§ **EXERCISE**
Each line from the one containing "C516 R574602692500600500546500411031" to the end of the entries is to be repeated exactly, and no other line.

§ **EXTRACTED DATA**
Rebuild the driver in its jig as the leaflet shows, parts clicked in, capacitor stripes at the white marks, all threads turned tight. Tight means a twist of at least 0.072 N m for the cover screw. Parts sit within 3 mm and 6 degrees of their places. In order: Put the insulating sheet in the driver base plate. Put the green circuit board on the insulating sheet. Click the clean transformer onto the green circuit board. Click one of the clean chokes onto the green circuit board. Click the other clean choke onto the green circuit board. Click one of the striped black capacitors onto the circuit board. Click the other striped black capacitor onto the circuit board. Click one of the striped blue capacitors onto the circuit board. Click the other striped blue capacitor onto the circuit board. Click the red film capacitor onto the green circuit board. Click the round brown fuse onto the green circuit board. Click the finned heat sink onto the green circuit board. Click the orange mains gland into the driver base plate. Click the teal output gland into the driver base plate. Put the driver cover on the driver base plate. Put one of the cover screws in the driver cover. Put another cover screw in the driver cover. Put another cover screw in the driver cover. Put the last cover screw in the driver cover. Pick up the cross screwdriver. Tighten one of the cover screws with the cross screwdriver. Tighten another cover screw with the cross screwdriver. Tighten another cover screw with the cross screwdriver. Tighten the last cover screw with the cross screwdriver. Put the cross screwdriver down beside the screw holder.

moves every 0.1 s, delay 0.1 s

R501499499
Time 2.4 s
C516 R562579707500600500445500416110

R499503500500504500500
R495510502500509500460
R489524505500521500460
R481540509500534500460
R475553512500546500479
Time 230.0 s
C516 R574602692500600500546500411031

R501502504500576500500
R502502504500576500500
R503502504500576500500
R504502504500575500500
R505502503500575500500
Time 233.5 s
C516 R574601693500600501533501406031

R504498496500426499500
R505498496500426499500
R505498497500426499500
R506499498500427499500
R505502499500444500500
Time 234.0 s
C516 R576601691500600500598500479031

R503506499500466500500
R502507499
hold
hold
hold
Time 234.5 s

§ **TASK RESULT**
C516 R574602692500600500546500411031

R501502504500576500500
R502502504500576500500
R503502504500576500500
R504502504500575500500
R505502503500575500500
Time 233.5 s
C516 R574601693500600501533501406031

R504498496500426499500
R505498496500426499500
R505498497500426499500
R506499498500427499500
R505502499500444500500
Time 234.0 s
C516 R576601691500600500598500479031

R503506499500466500500
R502507499
hold
hold
hold
Time 234.5 s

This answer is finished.